» De mon plein gré » de Mathilde Forget aux éditions Grasset
[LITTERATURE]
C’est le récit qui manquait à la littérature, celui de la violence subie par la victime amenée à se justifier. C’est le récit du récit, celui qui doit embrayer après le fameux « Bon, on va reprendre depuis le début ». C’est le récit de la collecte des indices et des preuves. Le récit de l’enchaînement des mots et des actes qui font germer le désordre de la pensée au point de ne plus savoir si, elle, assise là, est la victime ou l’accusée.

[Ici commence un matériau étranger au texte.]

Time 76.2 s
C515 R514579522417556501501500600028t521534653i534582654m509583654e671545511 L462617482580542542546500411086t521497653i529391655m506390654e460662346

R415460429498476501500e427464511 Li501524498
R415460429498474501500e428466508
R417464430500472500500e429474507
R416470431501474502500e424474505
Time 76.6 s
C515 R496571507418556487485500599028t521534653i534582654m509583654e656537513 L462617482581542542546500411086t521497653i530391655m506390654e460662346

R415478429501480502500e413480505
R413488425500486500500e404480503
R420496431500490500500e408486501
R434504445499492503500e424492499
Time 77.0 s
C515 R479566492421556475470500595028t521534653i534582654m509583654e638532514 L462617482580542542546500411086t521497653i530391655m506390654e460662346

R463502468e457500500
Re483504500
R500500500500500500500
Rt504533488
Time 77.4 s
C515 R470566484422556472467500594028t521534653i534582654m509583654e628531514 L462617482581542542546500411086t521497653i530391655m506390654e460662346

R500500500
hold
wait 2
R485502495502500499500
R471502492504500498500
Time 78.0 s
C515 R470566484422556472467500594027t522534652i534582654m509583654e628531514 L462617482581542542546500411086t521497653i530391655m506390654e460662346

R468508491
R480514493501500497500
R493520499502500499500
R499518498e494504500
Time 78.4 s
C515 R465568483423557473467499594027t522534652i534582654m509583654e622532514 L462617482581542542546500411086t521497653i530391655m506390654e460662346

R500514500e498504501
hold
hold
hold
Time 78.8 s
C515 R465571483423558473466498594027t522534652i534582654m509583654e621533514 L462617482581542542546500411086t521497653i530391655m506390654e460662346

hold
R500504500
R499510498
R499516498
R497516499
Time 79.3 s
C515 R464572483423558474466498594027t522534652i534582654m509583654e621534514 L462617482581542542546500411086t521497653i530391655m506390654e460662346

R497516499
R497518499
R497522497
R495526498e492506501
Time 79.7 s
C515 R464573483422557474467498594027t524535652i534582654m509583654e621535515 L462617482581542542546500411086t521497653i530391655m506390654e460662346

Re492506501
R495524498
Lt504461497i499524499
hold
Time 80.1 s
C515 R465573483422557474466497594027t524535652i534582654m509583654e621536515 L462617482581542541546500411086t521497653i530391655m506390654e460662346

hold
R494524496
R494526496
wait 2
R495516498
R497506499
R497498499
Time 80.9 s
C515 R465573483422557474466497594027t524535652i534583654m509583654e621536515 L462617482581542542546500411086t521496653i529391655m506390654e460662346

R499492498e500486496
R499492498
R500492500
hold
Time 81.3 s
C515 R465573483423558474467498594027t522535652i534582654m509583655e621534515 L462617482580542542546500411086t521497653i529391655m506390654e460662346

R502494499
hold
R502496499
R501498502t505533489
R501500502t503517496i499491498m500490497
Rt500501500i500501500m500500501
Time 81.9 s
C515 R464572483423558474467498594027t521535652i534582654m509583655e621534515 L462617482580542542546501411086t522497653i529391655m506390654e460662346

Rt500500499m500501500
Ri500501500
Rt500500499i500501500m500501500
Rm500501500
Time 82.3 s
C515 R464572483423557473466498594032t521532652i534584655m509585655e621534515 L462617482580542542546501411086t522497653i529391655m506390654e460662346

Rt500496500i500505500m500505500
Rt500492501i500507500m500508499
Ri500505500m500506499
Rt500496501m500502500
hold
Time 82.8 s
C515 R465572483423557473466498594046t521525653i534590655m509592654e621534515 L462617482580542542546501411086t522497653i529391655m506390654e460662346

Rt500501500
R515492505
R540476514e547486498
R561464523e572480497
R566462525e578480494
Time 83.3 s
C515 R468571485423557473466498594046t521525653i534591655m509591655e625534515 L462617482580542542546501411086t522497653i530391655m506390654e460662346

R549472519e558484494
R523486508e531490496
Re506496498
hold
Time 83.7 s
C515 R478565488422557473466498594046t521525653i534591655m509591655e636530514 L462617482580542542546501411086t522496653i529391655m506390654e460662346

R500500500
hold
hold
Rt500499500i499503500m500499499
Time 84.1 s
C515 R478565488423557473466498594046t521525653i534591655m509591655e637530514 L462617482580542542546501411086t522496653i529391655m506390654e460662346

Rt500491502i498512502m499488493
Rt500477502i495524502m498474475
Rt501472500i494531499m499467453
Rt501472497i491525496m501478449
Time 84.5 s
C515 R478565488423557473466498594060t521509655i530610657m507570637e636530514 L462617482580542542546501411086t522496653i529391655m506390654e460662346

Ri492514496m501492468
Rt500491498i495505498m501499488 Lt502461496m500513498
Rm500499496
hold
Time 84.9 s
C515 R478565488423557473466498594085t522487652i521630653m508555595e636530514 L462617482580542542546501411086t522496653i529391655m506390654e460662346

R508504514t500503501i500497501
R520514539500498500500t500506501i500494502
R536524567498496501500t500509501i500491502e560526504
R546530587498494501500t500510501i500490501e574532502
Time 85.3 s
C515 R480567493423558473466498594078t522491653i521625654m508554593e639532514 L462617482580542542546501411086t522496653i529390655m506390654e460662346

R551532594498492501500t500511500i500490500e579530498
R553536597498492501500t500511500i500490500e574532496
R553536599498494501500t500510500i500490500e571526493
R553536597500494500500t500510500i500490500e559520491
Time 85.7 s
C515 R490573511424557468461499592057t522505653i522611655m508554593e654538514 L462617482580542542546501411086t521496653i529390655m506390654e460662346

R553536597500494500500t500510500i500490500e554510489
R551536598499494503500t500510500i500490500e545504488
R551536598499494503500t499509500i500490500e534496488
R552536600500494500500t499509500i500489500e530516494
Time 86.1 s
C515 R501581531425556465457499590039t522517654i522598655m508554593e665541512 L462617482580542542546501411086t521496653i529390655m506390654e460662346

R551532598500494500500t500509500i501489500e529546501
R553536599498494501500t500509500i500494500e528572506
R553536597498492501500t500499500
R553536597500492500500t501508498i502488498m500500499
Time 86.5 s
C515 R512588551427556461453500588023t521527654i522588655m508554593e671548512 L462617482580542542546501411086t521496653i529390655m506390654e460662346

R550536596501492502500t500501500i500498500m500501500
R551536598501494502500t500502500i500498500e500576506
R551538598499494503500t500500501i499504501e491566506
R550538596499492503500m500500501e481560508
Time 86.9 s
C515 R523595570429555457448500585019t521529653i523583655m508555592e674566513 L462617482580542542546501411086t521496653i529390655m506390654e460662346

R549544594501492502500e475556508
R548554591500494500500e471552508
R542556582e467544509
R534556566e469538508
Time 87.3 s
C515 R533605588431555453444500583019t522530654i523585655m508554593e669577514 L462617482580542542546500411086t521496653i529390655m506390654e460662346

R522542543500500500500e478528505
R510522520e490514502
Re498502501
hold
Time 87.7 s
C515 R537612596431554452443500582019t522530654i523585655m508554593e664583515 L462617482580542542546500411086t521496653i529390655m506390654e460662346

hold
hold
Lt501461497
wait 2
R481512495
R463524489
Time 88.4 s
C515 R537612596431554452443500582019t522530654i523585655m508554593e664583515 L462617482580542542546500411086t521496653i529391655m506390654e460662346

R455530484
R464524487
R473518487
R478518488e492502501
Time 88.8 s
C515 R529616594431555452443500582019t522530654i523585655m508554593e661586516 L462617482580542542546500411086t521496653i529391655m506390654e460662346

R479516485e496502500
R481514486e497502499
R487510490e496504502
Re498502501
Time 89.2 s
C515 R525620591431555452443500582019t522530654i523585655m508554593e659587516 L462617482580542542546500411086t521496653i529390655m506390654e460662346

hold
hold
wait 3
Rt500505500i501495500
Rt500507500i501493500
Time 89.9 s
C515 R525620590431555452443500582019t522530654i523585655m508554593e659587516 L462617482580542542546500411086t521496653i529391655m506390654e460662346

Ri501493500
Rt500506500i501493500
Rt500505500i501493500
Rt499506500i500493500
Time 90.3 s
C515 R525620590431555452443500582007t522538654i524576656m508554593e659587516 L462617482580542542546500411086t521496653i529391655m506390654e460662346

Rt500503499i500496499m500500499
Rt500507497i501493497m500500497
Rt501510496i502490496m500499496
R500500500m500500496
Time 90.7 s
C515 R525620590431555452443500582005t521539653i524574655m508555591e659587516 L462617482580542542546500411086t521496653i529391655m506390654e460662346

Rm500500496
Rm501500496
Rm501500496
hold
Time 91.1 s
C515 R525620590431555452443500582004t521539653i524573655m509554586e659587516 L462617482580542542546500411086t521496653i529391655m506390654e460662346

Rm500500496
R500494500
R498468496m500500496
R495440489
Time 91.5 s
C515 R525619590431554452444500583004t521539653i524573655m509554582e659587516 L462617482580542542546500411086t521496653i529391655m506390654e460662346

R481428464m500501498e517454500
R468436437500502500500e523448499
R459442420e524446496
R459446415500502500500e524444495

Et Mathilde Forget entraîne le lecteur dans cette ambiguïté pour le moins inconfortable, dès le début avec l’incipit « Je me suis livrée à la police moi-même ». Car, malgré la relative bienveillance de ses interlocuteurs, les heures qui suivent, dans ce commissariat, ne manqueront pas de la faire vaciller, sur cette chaise, sur ce chemin de crète étroit entre douleur et culpabilité. Cette culpabilité qui n’a pas sa place mais qui s’impose.
L’intelligence de la narration prend le lecteur lui-même au piège jusqu’à ce que petit à petit tout prenne sens. Ça percute par des questions/affirmations obsessionnelles qui reviennent et martèlent le bon sens ; ça bouleverse par la violence insidieuse de la machine judiciaire sans juger ceux qui l’incarnent. C’est drôle aussi parfois (merci !) par des situations ou répliques incongrues. C’est très court, ça se lit en apnée mais, faut-il l’avouer, avec aussi un grand enthousiasme littéraire (cette écriture, ce style, cette narration !).